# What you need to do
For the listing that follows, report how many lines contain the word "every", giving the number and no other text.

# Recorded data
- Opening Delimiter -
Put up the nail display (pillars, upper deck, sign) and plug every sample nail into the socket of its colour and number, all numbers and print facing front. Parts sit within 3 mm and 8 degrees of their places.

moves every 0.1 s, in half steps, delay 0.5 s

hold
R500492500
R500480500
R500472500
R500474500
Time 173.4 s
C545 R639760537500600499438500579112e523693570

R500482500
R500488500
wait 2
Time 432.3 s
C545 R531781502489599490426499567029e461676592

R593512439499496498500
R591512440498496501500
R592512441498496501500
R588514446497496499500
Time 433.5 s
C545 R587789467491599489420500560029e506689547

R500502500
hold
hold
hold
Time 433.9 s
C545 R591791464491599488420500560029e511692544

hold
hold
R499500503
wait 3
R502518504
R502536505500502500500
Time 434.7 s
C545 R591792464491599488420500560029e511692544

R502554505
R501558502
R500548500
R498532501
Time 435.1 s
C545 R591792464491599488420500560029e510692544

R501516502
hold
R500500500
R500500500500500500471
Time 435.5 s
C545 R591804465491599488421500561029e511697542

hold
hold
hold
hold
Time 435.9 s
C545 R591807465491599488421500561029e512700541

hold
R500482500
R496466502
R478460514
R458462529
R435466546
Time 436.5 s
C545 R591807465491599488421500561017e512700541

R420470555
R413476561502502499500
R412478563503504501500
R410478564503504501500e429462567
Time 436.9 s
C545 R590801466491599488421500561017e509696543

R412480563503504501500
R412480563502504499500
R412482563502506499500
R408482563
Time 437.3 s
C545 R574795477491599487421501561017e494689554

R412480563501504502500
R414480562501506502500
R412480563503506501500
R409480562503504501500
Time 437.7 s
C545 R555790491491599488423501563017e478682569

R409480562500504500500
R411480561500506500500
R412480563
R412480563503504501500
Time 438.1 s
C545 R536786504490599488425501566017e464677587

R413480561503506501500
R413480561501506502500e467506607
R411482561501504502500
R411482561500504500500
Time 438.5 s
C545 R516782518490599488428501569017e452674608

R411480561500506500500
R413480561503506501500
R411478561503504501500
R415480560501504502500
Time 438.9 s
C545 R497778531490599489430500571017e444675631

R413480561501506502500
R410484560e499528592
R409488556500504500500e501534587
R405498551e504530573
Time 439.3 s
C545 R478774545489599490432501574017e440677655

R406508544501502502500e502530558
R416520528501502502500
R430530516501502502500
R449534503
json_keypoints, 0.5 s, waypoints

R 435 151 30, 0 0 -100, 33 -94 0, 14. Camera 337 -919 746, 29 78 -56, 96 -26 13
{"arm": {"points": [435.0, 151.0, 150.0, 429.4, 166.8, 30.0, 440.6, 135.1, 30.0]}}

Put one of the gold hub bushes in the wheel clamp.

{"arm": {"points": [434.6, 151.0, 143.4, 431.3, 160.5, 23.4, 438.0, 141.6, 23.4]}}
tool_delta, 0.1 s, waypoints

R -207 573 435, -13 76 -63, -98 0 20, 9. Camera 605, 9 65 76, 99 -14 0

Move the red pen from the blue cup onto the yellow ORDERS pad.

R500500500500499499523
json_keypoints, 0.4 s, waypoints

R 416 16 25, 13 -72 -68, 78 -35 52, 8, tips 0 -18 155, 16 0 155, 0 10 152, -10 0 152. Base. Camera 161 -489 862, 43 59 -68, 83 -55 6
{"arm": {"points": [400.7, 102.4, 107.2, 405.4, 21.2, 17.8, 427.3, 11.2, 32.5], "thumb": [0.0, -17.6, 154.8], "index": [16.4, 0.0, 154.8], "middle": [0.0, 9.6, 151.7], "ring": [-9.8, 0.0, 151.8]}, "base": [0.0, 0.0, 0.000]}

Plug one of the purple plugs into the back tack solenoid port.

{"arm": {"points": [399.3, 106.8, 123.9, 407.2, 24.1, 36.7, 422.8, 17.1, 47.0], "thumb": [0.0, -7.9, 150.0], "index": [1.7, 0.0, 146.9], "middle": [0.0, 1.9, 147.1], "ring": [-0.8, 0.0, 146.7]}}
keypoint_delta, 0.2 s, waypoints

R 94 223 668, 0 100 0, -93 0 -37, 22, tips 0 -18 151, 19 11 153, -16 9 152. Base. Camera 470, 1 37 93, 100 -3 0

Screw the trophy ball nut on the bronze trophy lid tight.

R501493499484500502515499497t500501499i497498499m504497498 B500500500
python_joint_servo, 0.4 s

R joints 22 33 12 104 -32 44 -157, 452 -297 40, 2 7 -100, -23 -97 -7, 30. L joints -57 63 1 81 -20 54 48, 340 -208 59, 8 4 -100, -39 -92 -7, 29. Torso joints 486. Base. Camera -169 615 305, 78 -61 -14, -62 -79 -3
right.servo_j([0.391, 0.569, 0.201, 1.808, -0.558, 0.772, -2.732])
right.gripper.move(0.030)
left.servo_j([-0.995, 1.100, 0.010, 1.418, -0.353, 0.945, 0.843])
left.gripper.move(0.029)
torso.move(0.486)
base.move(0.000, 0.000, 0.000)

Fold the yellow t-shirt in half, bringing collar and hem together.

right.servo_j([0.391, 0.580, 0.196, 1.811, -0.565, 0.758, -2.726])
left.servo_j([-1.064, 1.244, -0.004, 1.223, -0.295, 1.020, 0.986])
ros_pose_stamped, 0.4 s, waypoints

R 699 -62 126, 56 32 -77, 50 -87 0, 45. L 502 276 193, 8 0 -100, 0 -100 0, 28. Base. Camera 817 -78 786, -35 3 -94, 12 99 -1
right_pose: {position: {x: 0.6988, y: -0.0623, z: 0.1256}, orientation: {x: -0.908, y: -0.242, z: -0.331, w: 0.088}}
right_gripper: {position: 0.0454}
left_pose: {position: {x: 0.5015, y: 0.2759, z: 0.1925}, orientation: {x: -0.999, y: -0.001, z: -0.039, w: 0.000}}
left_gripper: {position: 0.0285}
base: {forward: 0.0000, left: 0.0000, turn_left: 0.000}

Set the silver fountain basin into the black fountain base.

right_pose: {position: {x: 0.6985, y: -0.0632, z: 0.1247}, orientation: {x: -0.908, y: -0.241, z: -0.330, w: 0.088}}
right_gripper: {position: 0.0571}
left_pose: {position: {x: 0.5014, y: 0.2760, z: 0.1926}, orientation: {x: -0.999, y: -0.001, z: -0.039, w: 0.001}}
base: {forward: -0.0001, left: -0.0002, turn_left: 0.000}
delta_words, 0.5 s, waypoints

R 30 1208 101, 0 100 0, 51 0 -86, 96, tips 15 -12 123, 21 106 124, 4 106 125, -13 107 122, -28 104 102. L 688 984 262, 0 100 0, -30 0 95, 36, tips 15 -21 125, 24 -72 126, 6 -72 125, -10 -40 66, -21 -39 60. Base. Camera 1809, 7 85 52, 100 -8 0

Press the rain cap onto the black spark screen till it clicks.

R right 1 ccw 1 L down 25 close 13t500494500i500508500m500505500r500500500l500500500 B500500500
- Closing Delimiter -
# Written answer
2